A investigação sobre o paradeiro dos irmãos Ágatha Isabelly, de 6 anos, e Allan Michael, de 4 anos, ganhou um reforço de peso internacional. A Interpol ofereceu suporte tático e tecnológico para auxiliar nas buscas pelas crianças, que desapareceram há oito meses na zona rural do município de Bacabal, no interior do Maranhão.

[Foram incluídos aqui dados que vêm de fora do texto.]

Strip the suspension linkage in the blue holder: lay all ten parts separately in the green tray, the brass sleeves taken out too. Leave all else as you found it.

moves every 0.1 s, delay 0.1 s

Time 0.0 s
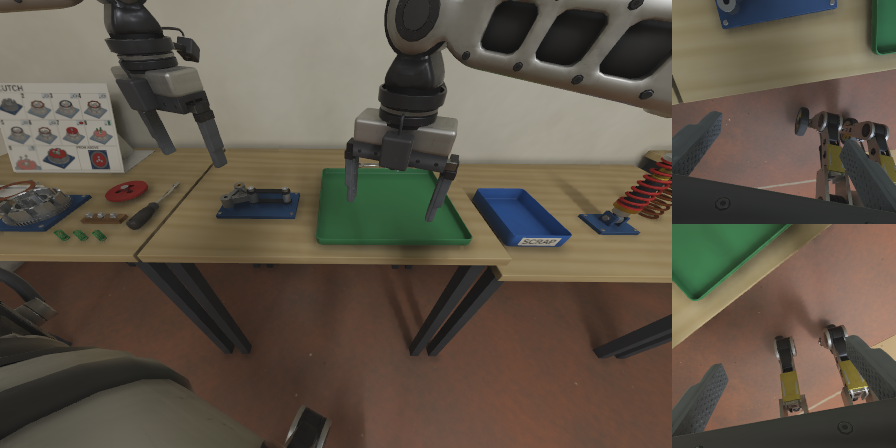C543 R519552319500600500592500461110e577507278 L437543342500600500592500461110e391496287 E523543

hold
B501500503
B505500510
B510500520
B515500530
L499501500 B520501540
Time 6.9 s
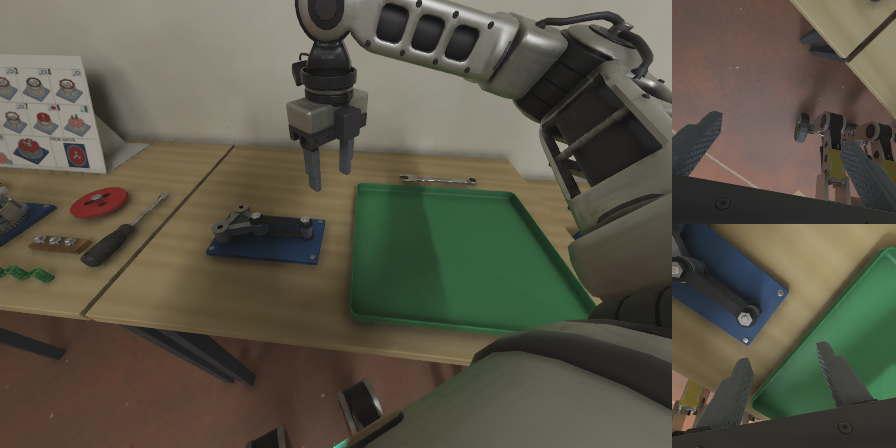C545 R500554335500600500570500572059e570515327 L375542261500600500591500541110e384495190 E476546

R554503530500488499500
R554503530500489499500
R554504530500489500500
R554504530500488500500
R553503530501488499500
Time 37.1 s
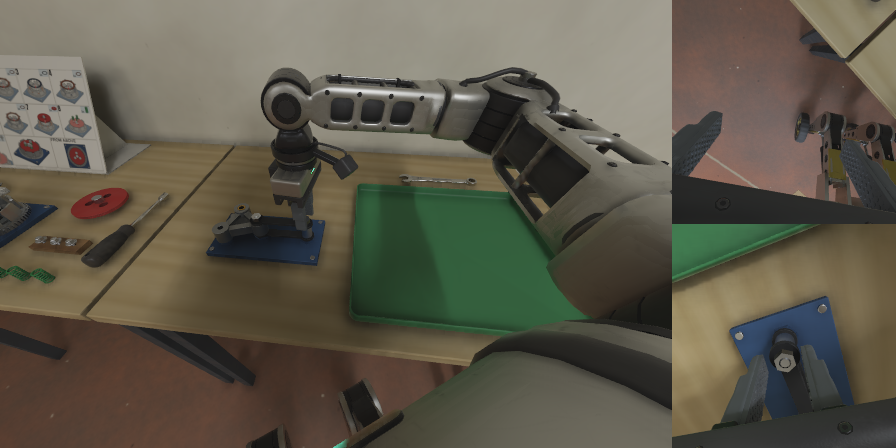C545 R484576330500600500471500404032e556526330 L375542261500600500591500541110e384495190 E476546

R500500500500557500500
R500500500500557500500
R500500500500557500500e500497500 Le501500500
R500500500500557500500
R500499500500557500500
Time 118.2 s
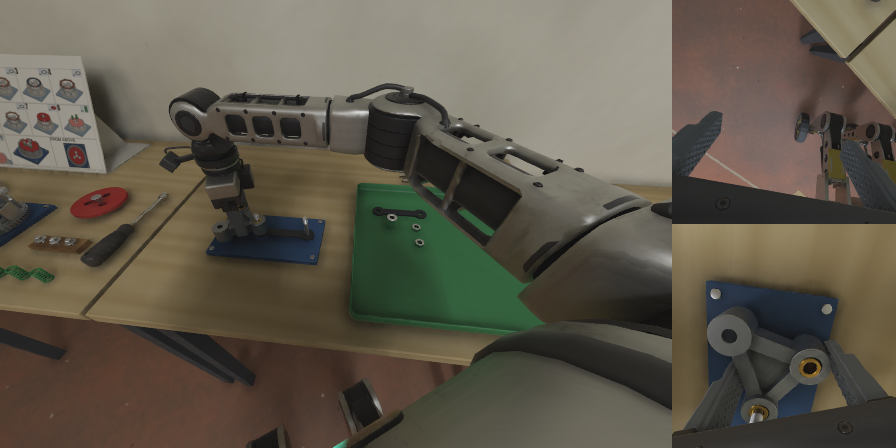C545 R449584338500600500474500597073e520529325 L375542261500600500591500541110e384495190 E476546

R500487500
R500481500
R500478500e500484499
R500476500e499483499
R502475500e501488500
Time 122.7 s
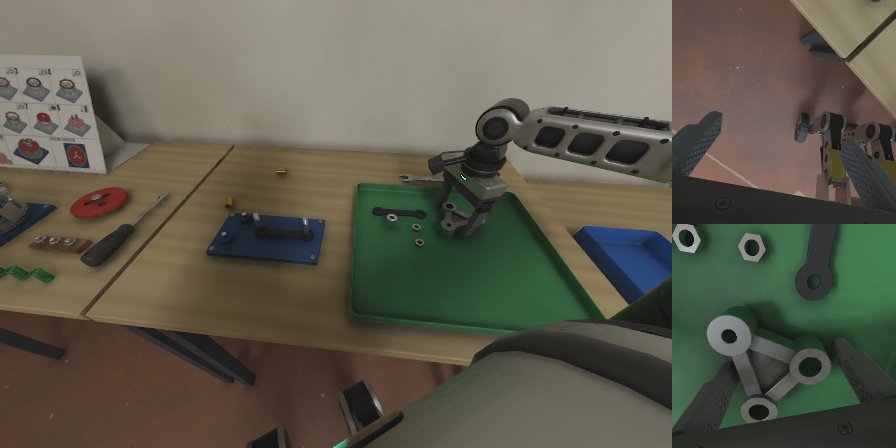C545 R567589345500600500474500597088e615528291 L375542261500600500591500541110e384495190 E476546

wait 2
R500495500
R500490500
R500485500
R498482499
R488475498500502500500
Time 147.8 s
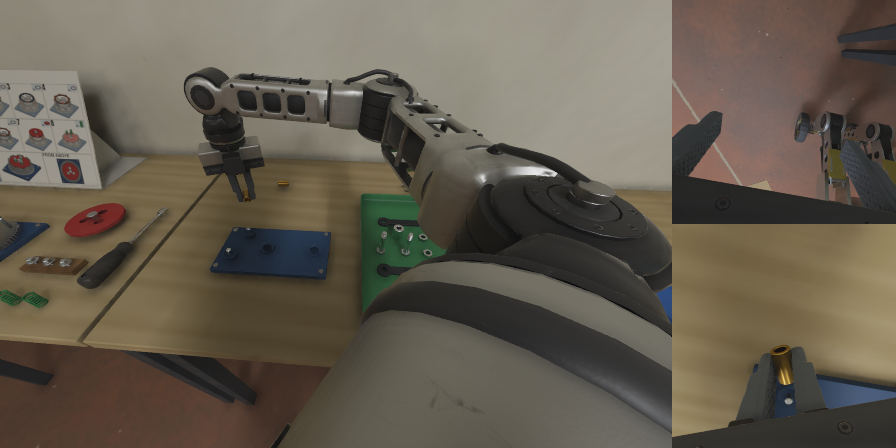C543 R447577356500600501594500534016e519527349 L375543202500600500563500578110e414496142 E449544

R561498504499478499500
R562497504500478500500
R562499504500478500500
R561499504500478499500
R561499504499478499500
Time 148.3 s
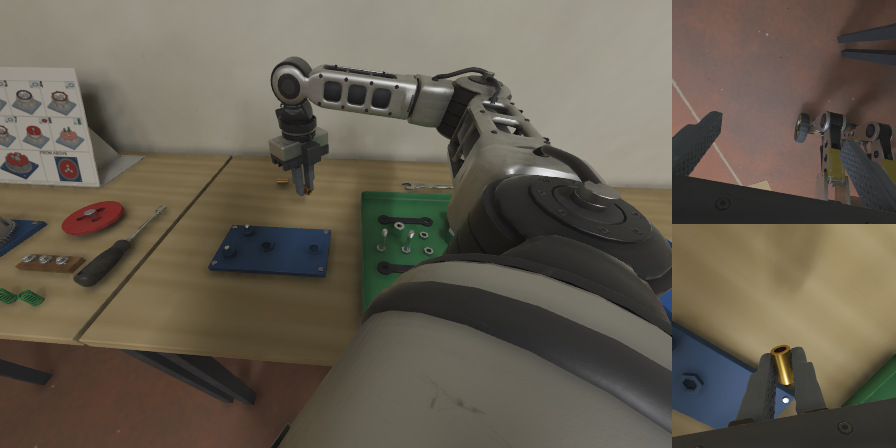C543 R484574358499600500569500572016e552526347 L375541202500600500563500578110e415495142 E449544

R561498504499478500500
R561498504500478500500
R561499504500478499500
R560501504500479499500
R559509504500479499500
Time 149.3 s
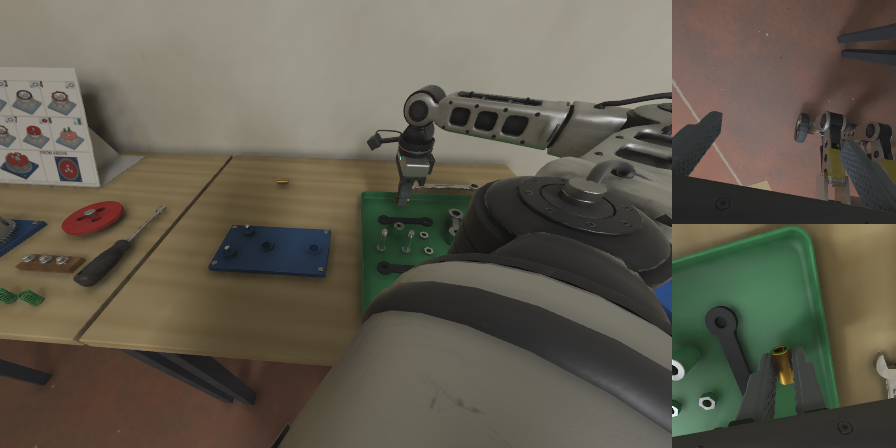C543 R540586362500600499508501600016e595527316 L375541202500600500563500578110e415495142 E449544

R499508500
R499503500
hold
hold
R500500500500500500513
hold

Com a iniciativa, a organização internacional disponibiliza uma rede de cooperação presente em 197 países. As ferramentas podem ser acionadas para cruzamento de dados globais e facilitação de eventuais processos de repatriação, caso surjam indícios de que os irmãos tenham sido levados para fora do território nacional.

Nesta quarta-feira (9), a mãe das crianças, Clarice Cardoso, tem uma reunião agendada na sede da Polícia Federal, em São Luís. O encontro com o Núcleo de Cooperação Internacional visa detalhar como os mecanismos do organismo global serão integrados ao trabalho de campo e de inteligência.

Apesar da entrada do órgão internacional, as autoridades e a defesa da família ressaltam que a medida é um protocolo de apoio preventivo e logístico. A mobilização da Interpol não significa que as crianças foram localizadas ou que já exista uma confirmação de que estejam em solo estrangeiro.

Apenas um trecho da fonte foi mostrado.